"Gangs of New York" ist eine Kompromissgeburt, drei Stunden lang,
aber gerade nicht epischen Ausmaßes. Zwei Thesen haben die Macher zum
historischen Geschehen, die sich widersprechen. Zur Folge hat das zwei
Darstellungsoptionen, die der Film beide mit halbem Herzen wählt. Sie
passen nicht zueinander und darum laviert "Gangs of New York" zwischen zwei
Filmen, die er nicht sein möchte und darum auch nicht ist. Eine noble
Ruine, die es zwischen Mythos und Historie zerreißt. Eine Anstrengung,
die beinahe wirkungslos verpufft.
So hat der Film, zum einen, ein Verhältnis zur Geschichte: freilich
ein ungeklärtes. Über die historischen Tatsachen, mit denen er
es zu tun hat, will er hinaus. Der Weg führt zum Mythos. Das hieße:
Verdichtung, Zurichtung, Heldenbildung. Die historische These, mit der "Gangs
of New York" sich trägt, - und vermutlich ist sie ganz zutreffend -
spricht gegen diesen Zugang. Nichts nämlich ist übrig in den
amerikanischen oder New Yorker Ursprungsmythen von Five Points, es gab hier
(was natürlich, wie stets, keine Frage der Tatsachen ist, sondern ihrer
nachträglichen Konstruktion) keinen Buffallo Bill und keinen Abraham
Lincoln, die in den Schulbüchern und Legenden ihr gespenstisches Nachwesen
treiben. Der Überlieferung nach war der Süden Manhattans ein
Rattenloch, in dem Mord- und Totschlag innerhalb einer in Clans zersplitterten
Unter- und Zwischenwelt an der Tagesordnung waren. Diese Überlieferung
möchte der Film, einerseits, nicht in Frage stellen.
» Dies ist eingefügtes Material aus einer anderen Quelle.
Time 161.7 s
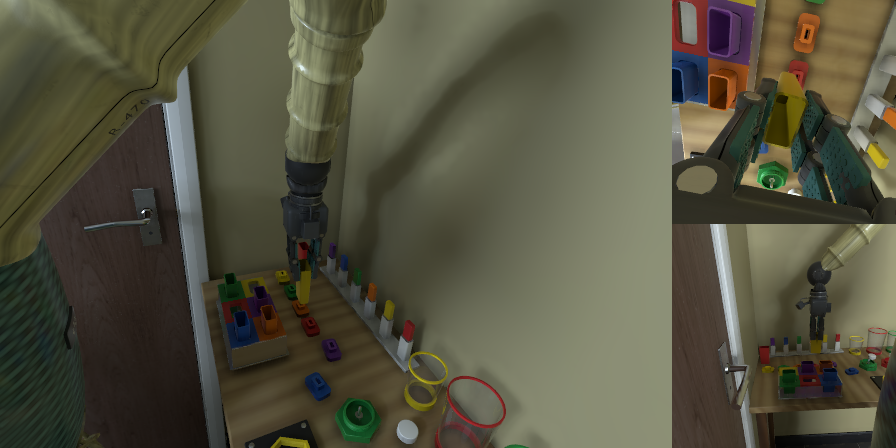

Die ästhetische Konsequenz wäre allerdings ein Panorama
der Unordnung, ein in Blut und Betrug aufgebrochenes Porträt, das nicht
nur die Idee zivilisatorischen Fortschritts, sondern auch möglicher
Heroismen für die Dauer der Darstellung suspendiert. Die Gesetze Hollywoods
stehen, nicht nur in der massigen Gestalt Harvey Weinsteins, dagegen, auch
für einen Martin Scorsese, der justament in seinem letzten Film "Bringing
Out the Dead" einen roten Faden nur als sich verlierende Spur durch fiebrige
Bilder scheinen ließ. "Gangs of New York" dagegen macht es sich bequem
in einer so verlässlichen wie konventionellen Struktur. Zwei Männer
treten gegeneinander an, früh bringt der Film sie manichäisch in
Stellung: der Sohn eines Priesters zum einen, der Teufel zum anderen, auf
ihren Kampf läuft es hinaus, um seine Helden ordnet das Drehbuch die
Lage der zerstreuten Einzelteile wie Eisenspäne im magnetischen Feld.
Die blutige und unübersichtliche Geschichte der Stadt, die zu
schmutzig und zu kontingent ist, um zum Mythischen zu taugen, wird dann doch
als vor-geschichtlicher Mythos rekonfiguriert. Der gute Wille, diesen Fehler
einzusehen, wirkt sich aus als Verschleppen der Spannung in der Erweiterung
des Bildes: es gibt Ausblicke in die bessere Gesellschaft, ins Medienkritische
und Politische. Das bleiben freilich Akzentsetzungen ohne Durchgriff auf
die Struktur. Ideen-Streusel, die den Mythos als totes Gewicht beschweren.
Da rennt P.T. Barnums Elefant durchs Bild und nicht nur Amsterdam Vallon
traut seinen Augen nicht. Das Dilemma des Films fährt als Riss zuletzt
zwischen seine beiden Helden. Daniel Day-Lewis verzeichnet seinen Schurken
grimassierend ins Überdeutliche, während Leonardo DiCaprio auf
die Dämpfung seiner Figur zum Charakter setzt. Sie spielen, könnte
man sagen, nicht im selben Film. Die Wahrheit ist: "Gangs of New York" ist
nicht ein- und derselbe Film, sondern zwei in einem, die sich zu sehr viel
weniger als der Summe ihrer Halbheiten addieren.